Cennet ve cehennem, “Allah”, “Tanrı”, “İlah”, ya da “aşkın bir güç” inançve korkusu hemen hemen bütün dinlerin özünde vardır. İnsanlar, en çok, mensup oldukları dinlerine olan derin bağlılığı ve saygıları üzerinden aldatılmaktadırlar.

Dini bir rant kapısı olarak gören, iyi bir mümin olmak için değil, dünya menfaatine ulaşmak için kullanan, insanları öbür dünyaya dair anlattıklarına inandırarak “aldatanlar” kadar; onların akılalmaz vaatlerine ikna olarak “aldananların”, seçimlik bir oy’la cennete kestirme yoldan kapağı atacağını düşünen imanı ve ahlakı gevşek “kolaycıların” hiçmi kusur ve kabahati yoktur?

Kabahat, yalnız kendilerine bu dünyada sabır, öbür dünyada cennet vadedenlerde mi?

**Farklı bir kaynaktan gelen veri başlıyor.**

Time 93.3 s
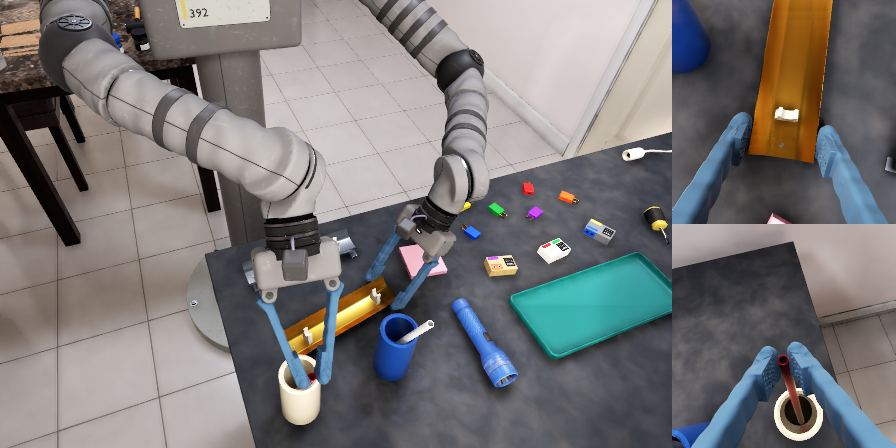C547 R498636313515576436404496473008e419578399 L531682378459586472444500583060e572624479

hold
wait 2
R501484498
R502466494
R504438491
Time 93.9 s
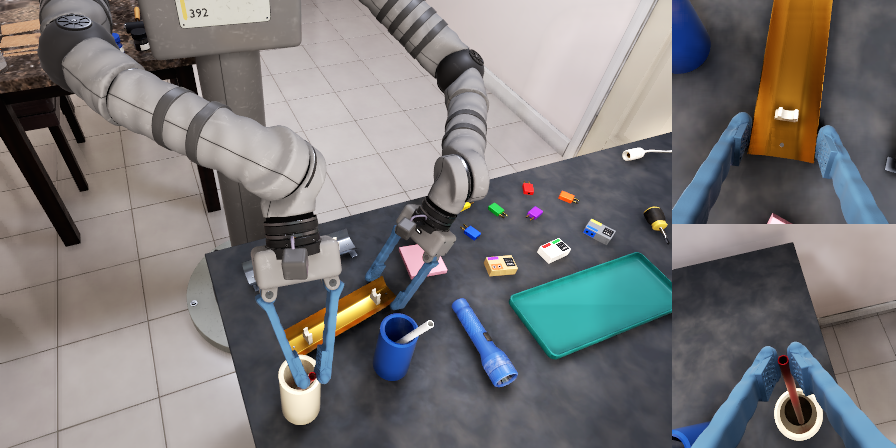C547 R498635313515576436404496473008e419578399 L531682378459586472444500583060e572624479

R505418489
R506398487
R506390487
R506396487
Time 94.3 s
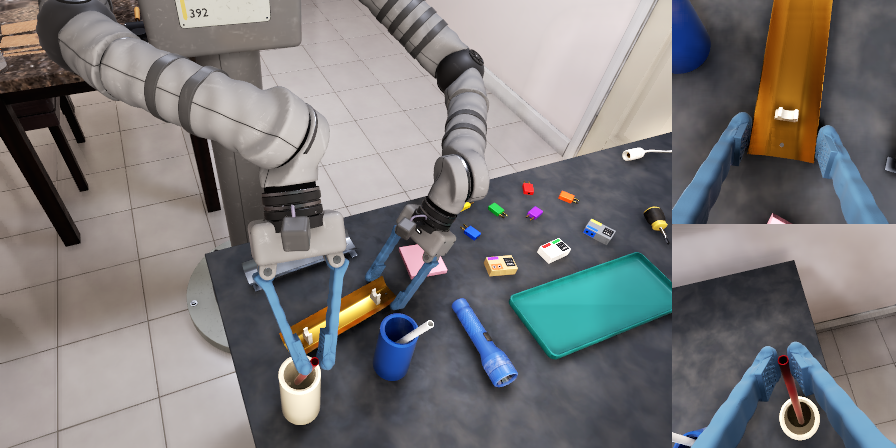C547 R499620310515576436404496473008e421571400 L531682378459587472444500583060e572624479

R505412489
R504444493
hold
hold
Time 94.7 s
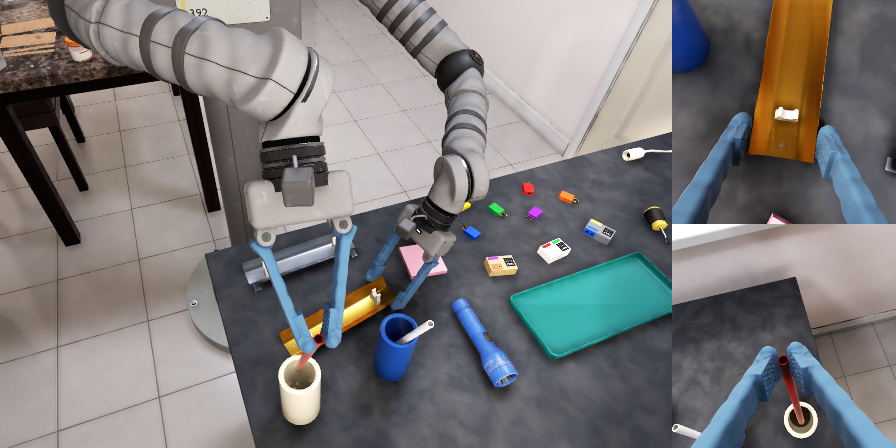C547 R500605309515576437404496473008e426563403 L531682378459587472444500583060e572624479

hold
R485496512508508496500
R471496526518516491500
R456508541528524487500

Kenya'nın ilk devlet başkanı Jomo Kenyatta, bağımsızlıklarını kazandıklarında şunu söyler:

Misyonerler Afrika’ya geldiklerinde onların elinde İncil bizim elimizde toprağımız vardı. Bize gözlerimizi kapatarak dua etmeyi öğrettiler. Gözümüzü açtığımızda bizim elimizde İncil, onların elinde ise topraklarımız vardı...

**

İnsan zayıf, duygusal, çabuk unutan, aldatılmaya müsait bir varlıktır.

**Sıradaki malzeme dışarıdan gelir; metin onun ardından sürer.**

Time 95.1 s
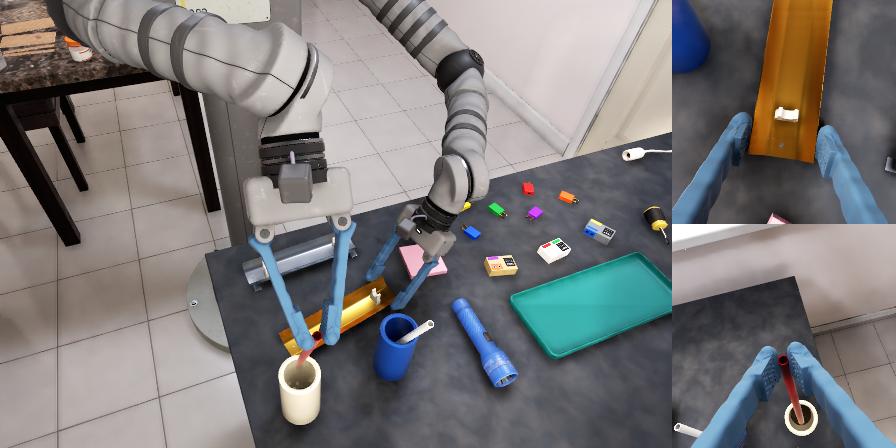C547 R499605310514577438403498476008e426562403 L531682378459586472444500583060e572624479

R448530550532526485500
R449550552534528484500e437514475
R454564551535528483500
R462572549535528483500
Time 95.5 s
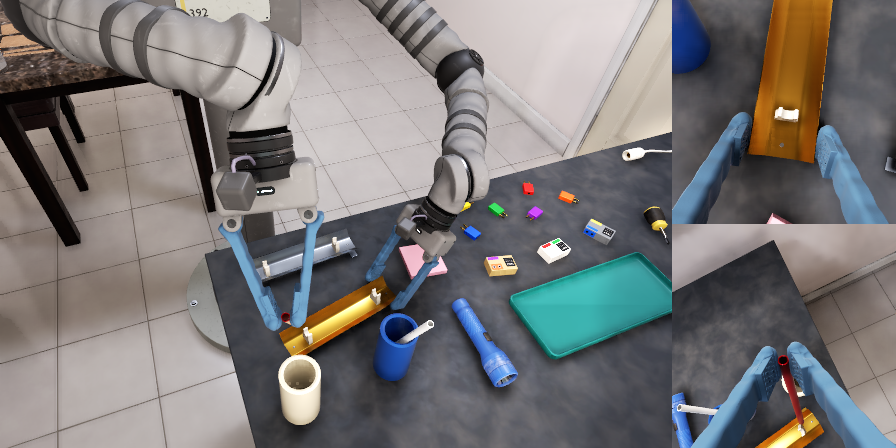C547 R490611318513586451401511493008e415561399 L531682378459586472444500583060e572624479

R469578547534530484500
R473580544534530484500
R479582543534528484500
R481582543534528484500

Gelmiş, yaşamış ve geçmiş herkesin bir hikâyesi vardır. Bir kişinin maddi veya manevi kayıp ve eksiklerinden duyacağı gözyaşı, dram, açlık, yoksulluk, yalnızlık, aldatılmışlık, aldanmışlık, sevgisizlik, terkedilmişlik, anlaşılamama, taciz, tecavüz, öfke, şiddet, kumar, aşk, ihanet, entrika, keder, hüzün, alkol, madde vb. onlarca acı ve hüzün yüklü olay bir hikâyenin içinin doldurulabileceği belli başlı muhtemel ortak sorunlardır.  Tabii, sonu mutlu, mesud, bahtiyar biten hikâyeler de yok değildir.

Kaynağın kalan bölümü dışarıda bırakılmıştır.